The huge FOMO trend emanating from crypto circles will make 2022 a difficult year for Asian banks.

Many institutions are making the leap, whether it’s because they fear missing out on the opportunity or make business-smart decisions. This is especially true in Southeast Asia where DBS has established a crypto Digital Exchange Platform.

Siam Commercial Bank has a 51% share of cryptocurrency trader BitKub in Thailand. Union Bank of the Philippines has plans to offer crypto trading as well as custodial services. So on and so forth.

Fitch Ratings and Goldman Sachs, investment giants, are both worried by all this. It’s not a good idea to wave the red “danger” flag, as the money’s trajectory is moving away from old-school payment methods like coins and notes. It’s more of a be-careful-what-you-wish-for vibe.

Fitch analyst Tamma Februaryrian notes that the upside to getting on board with crypto could be increased trading and custodial costs over time. As science fiction turns into financial reality, banks could gain competitive advantages and build new customer bases in the nascent field of service. It is not likely that the competition threats posed in wholesale clearing, settlement, and cross-border payment by fintech startups and crypto technologies will diminish.

There are risks as regulatory responses and crypto disruptions move faster than executive offices can adapt. Moreover, market infrastructure and safeguards may not be moving fast enough.

Febrian states that changes could increase compliance costs, or reduce existing/planned business activities, while tighter regulation helps contain financial and operational risks, giving potential cryptocurrency investors greater assurance. There may be greater risk for crypto engagement in areas where banks have less stringent risk controls. This could include money laundering or terrorism financing.

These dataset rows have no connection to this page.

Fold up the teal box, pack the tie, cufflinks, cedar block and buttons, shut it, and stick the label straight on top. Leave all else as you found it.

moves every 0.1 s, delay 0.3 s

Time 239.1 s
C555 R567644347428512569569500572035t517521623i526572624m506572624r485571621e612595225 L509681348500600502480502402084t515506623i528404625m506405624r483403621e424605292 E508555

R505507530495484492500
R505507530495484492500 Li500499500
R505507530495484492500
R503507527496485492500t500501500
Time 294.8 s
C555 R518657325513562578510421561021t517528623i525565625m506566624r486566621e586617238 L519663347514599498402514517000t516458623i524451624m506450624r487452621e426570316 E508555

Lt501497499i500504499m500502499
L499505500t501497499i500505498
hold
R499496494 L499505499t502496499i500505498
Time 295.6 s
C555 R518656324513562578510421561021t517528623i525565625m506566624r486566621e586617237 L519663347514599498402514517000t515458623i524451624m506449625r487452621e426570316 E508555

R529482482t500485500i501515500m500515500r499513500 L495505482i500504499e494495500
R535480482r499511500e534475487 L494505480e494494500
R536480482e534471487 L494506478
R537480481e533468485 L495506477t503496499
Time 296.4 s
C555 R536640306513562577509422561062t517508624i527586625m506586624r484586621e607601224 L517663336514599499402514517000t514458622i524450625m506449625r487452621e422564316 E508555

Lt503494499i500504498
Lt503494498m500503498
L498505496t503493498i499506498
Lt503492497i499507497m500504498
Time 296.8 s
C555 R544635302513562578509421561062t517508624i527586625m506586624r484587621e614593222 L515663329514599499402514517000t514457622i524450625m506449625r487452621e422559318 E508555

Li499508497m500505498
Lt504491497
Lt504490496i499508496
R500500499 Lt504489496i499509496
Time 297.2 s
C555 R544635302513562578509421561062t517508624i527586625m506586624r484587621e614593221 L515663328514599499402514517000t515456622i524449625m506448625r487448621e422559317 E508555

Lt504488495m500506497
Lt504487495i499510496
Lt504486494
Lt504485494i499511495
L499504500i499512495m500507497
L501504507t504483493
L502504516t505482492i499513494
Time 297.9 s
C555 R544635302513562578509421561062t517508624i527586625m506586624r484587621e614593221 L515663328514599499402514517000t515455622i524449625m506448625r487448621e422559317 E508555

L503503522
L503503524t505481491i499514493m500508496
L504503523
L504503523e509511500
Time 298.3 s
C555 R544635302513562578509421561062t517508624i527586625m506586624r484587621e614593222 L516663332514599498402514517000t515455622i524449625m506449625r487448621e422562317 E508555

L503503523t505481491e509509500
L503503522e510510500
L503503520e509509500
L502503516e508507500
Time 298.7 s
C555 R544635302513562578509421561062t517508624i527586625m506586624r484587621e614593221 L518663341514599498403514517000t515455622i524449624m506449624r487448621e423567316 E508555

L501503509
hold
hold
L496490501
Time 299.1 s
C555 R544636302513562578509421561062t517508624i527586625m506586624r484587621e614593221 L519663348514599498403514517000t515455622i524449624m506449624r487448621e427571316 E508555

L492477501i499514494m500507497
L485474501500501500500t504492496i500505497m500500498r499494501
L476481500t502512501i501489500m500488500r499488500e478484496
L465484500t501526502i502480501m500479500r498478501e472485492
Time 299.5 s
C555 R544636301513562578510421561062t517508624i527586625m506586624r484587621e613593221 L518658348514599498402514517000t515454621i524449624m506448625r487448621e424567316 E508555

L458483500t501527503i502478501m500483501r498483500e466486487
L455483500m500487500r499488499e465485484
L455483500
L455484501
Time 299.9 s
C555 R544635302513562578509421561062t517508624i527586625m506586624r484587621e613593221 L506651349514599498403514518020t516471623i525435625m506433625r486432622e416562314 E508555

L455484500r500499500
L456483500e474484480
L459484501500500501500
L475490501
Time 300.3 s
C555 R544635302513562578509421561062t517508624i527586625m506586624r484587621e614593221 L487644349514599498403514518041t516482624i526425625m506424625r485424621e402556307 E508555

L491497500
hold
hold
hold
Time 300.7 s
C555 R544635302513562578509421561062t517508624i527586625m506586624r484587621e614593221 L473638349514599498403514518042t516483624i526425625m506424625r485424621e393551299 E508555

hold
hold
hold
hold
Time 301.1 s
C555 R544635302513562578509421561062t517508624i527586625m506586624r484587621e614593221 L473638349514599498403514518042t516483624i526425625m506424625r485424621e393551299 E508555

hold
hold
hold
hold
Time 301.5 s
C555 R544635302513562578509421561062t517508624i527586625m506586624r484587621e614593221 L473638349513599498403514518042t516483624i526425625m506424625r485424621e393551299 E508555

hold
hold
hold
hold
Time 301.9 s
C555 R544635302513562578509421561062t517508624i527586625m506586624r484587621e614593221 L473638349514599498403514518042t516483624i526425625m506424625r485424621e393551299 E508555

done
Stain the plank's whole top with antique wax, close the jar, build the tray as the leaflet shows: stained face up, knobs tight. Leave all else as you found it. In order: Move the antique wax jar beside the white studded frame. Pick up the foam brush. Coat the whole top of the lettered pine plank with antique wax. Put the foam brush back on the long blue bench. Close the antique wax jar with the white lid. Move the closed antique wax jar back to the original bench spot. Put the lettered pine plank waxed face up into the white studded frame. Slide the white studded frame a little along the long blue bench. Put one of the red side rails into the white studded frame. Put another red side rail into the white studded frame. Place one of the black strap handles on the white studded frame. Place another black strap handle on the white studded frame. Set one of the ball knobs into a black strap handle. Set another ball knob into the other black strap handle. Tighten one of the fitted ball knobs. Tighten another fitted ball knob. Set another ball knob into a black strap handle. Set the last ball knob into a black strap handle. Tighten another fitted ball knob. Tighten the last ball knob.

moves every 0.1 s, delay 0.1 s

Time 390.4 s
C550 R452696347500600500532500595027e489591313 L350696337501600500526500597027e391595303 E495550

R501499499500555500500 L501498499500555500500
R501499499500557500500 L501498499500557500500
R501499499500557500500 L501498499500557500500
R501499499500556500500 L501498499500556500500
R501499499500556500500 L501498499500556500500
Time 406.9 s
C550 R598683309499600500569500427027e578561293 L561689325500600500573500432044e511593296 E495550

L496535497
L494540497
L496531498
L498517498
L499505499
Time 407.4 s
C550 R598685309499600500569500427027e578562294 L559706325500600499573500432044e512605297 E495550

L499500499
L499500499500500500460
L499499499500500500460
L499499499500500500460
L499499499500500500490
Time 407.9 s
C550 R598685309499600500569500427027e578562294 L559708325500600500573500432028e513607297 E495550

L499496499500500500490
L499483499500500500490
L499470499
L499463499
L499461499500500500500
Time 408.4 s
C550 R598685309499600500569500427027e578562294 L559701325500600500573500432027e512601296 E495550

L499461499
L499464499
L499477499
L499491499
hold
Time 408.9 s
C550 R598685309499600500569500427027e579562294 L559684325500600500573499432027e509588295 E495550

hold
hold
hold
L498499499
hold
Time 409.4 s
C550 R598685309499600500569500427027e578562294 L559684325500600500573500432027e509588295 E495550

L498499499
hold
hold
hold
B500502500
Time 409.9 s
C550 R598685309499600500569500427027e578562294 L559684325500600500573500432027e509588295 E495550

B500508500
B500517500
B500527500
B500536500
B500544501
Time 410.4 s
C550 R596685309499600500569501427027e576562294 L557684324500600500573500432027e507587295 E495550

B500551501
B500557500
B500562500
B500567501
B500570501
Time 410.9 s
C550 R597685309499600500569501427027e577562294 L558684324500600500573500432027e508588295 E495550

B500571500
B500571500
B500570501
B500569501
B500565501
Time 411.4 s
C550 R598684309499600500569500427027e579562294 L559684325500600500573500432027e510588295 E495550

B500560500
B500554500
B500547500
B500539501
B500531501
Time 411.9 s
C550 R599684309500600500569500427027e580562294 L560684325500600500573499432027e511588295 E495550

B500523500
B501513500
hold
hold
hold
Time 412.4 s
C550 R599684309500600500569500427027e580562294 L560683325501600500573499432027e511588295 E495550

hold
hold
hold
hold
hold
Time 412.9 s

Febrian says that reputational risks can also stem from legal activity, such as if customers believe banks have implicitly supported crypto trades that go sour.

Another thing to think about is the widespread belief that increasing adoption of cryptocurrency will lead to rising prices. According to Goldman strategists Zach Pandl, Isabella Rosenberg, mainstream adoption of crypto assets can be a double-edged weapon. It can increase valuations but it will also likely increase correlations with other financial markets variables, decreasing the diversification benefit of the asset class.

This warning is contrary to the common wisdom that cryptocurrencies can be used for diversification. It’s worse than Jamie Dimon CEO of JP Morgan Chase calling cryptocurrency a ‘fraud and ‘worthless’. Warren Buffett called Bitcoin a “mirage” that doesn’t pass the currency test.

It has been easy for crypto people to dismiss such naysaying like the protestations made by analog-age thinkers. Goldman’s criticism makes mockery of crypto bulls who tee off any happening in El Salvador which made Bitcoin legal tender. Or whether Microsoft, Paypal, or Starbucks will accept it.

Other important changes are happening at the top monetary authorities around the world, from the People’s Bank of China (Beijing) to the Federal Reserve (Washington). The PBOC is the leader in introducing a digital currency for central banks, which the crypto-crazed crowd calls CBDC’s. Fed Chairman Jerome Powell is also moving in this direction.

Powell’s team had announced ten days ago that it is seriously considering a digital currency, or a Fedcoin. Markets were realizing that the long-held belief that crypto was a hedge against inflation was false, and the news came at the exact same time as the announcement.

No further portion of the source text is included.